Et puis ce personnage de femme que tout le monde prend pour folle mais qui avec une opiniâtreté, longtemps jugée coupable par son entourage, finit par arriver à démontrer que c’est elle qui avait raison par dessus tout, et depuis le début, est-ce que l’on peut penser encore surprendre quiconque avec de tels clichés ?

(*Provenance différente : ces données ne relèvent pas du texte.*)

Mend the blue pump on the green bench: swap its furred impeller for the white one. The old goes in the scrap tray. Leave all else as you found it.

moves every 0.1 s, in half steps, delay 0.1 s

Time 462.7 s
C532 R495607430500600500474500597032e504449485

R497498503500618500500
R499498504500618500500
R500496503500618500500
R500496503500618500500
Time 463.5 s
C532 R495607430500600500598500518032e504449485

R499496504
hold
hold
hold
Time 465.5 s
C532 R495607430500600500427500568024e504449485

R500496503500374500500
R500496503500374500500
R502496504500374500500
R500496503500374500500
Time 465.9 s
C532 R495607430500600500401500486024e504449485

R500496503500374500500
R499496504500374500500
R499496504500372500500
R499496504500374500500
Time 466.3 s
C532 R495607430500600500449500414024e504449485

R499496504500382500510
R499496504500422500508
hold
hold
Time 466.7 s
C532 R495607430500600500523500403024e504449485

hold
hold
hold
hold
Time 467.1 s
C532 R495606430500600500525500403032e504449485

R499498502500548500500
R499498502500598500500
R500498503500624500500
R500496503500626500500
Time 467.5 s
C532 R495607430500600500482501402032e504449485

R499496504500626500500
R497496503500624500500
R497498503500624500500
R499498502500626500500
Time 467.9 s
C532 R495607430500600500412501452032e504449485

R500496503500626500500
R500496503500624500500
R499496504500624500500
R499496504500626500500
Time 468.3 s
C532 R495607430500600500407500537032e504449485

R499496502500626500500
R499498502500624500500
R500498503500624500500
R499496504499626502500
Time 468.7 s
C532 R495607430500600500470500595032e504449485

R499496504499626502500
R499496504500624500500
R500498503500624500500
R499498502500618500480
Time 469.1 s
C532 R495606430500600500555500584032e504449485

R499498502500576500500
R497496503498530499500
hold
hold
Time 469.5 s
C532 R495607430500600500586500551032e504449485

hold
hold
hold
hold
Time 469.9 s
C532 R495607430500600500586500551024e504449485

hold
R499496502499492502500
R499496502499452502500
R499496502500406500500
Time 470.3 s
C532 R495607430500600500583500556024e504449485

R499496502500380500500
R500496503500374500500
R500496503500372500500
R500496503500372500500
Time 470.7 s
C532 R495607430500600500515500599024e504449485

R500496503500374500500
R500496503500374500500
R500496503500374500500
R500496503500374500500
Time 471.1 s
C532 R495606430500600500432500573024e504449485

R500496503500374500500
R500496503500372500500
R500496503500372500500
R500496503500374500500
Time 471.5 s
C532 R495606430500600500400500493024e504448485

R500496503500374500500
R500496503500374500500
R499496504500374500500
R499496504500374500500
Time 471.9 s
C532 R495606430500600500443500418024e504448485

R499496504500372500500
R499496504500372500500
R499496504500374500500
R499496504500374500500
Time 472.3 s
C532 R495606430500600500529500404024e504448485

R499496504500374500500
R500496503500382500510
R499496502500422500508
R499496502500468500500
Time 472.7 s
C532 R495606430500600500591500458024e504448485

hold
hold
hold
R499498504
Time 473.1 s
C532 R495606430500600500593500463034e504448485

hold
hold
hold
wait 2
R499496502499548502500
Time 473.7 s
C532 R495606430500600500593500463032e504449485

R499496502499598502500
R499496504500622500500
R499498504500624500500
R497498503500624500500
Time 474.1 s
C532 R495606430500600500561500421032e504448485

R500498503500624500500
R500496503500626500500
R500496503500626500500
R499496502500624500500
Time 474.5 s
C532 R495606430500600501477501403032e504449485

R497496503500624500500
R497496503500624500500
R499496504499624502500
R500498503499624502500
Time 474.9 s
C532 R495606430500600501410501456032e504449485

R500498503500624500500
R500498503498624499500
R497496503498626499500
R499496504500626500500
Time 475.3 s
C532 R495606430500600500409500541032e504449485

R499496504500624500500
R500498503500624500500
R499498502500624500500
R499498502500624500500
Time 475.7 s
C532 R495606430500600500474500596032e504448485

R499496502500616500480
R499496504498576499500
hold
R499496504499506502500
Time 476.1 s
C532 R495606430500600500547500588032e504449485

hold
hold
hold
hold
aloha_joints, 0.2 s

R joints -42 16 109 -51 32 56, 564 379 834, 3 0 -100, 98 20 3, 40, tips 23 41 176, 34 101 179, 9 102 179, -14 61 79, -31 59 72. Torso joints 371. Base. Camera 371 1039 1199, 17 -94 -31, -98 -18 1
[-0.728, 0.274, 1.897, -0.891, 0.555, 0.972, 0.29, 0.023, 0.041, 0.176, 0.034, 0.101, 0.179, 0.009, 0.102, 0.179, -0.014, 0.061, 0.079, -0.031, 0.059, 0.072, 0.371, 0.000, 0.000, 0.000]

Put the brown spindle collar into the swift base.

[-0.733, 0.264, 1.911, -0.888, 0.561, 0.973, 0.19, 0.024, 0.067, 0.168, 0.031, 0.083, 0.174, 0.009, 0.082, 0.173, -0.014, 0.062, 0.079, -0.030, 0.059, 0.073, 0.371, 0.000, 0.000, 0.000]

Le plus étonnant finalement est encore la dernière scène dans ce qu’elle s’engage à bâcler en une seule scène aux dialogues sans relief, ce qui devient véritablement une histoire, celle de savoir comment on éduque une enfant qui a d’abord appartenu à une famille, mais qui doit revenir dans sa véritable famille. C’est sûrement assez vexant, mais même une horreur racoleuse et publicitaire comme la vie est un long fleuve tranquille répond presque mieux à ce genre de questions. Parce que justement n’est-ce pas là une vraie question moderne, celle de l’éducation des enfants d’aujourd’hui dans la dilution de la parenté, et comment les rôles importés ne sont pas nécessairement les plus ingrats, ni les moins aptes à la tranmission. Mais cela est un autre film dont on ne pense pas que Safy Nebbou soit capable. Au lieu de cela, le voilà qui bâcle une scène là où Arnaud Despléchin, par exemple, dans Rois et Reine fait une scène centrale, un testament, le lieu même de la transmission. Dans cette scène Safy Nebbou aimerait nous faire croire un instant que le personnage d’Elsa pourrait retourner à la folie et décider de noyer cette enfant dont elle serait en droit de se sentir privée de l’enfance, cela aurait demandé du courage, celui de s’emanciper d’une manière mièvre de raconter des histoires dans lesquelles l’enfance reste un joyau inviolable. C’est niais. Aussi niais que le cartel juste avant le générique qui précise qu’il s’agisse-là d’une histoire vraie, ce n’est pas parce que c’est une histoire avérée que cela dispense quiconque de s’appliquer un peu à la raconter, au contraire, bien au contraire. Ou même d’aquérir de l’épaisseur à cette véracité. Est-ce que de ce point de vue les frères Cohen dans Fargo n’ont pas démontré une mauvaise fois pour toutes la futilité de la question en inventant un fait divers de toutes pièces et en le faisant passer pour vrai pendant très longtemps — ce n’est que le suicide d’une admiratrice outrée de ce film partie à la recherche du magot, et déçue de comprendre que ce fait divers n’avait jamais eu lieu qui avait poussé les frères Cohen à admettre publiquement que le scénario de Fargo était de le fruit exclusif de leur imagination.